In the last category, there are about ninety "extra" lines. Some of these lines could simply be regarded as abstruse variations of lines found in other folk play texts. Others have the appearance of coming from literary or ballad sources. I therefore ran an exhaustive series of searches for keywords and phrases from the extra lines, using a variety of spellings, word stems, and so on, in the Literature Online or LION database (Chadwyck-Healey 1996-2001), which is currently the most comprehensive available full-text database of literary sources. I also ran searches, as far as was possible, against a combination of the Digital Tradition and Bodleian Broadside databases (Greenhaus et al. 1988-2001; Bodleian Library, 1999). The Digital Tradition database is a full-text database of the lyrics of traditional and other songs, but its coverage is dependent on the good will of its contributors, and there is no formal quality control. However, it is a useful tool for identifying song titles and first lines, which can then be investigated further in the Bodleian Broadside database and elsewhere. The Bodleian database is only searchable on titles, first lines and subject terms, but images of the original broadsides can be viewed and read on-line, often with multiple editions of a given ballad.
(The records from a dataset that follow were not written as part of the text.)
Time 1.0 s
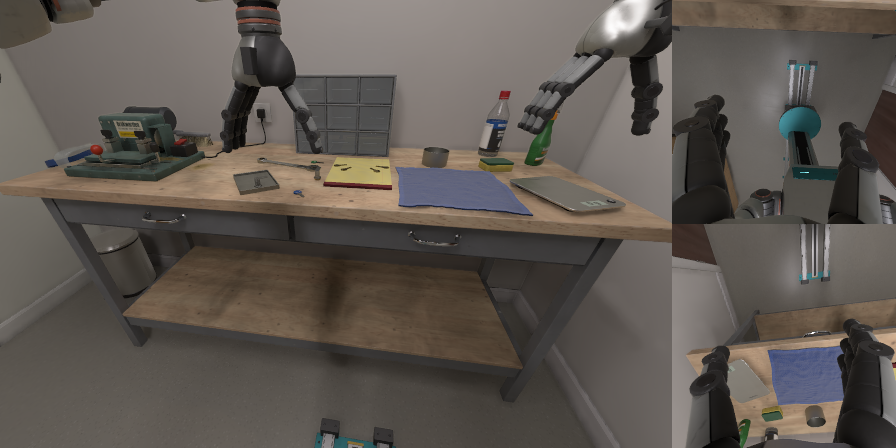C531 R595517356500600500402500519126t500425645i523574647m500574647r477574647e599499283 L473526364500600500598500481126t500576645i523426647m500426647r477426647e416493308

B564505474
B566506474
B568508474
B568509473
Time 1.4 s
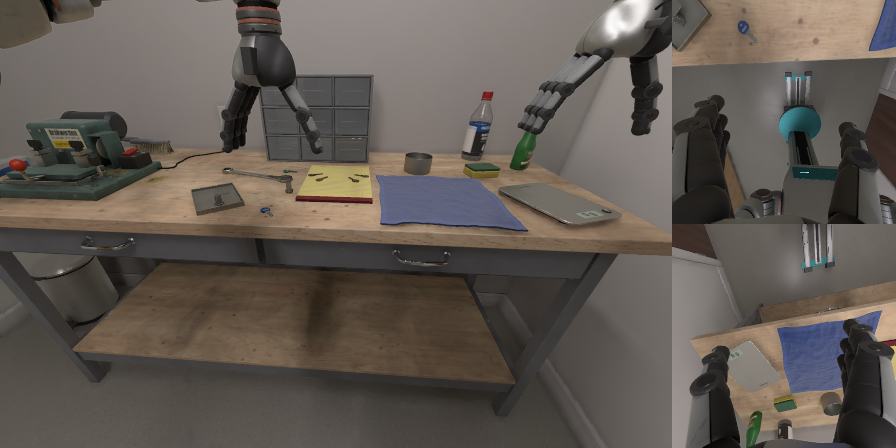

Despite the wealth of material in these three databases, my searches failed to find any of the Truro lines, except for the following, spoken by the King of France:

   but let him com I will thonder him
   back he can not me with stand
   my milk wite corls my rid Caps my yallow fethers
   deccar my resoralson stout and bould

The italicised phrase appears in the following excerpt from Deloney's Iohn Winchcomb (Iack of Newbery):

   When Iacke had receiued this charge, hee came home in all haste, and
   cut out a whole broadcloath for horsemens coates, and so much more
   as would make vp coates for the number of a hundren men: in short
   time hee had made ready fifty tall men well mounted in white coates,
   and red caps with yellow feathers, Demilances in their hands ...
   (Deloney 1626, 30).

The match between the italicised phrases is reasonably convincing, but it is an isolated case. There is nothing else in the adjacent text and context that suggests Deloney's prose was used as the source for this part of the Truro text.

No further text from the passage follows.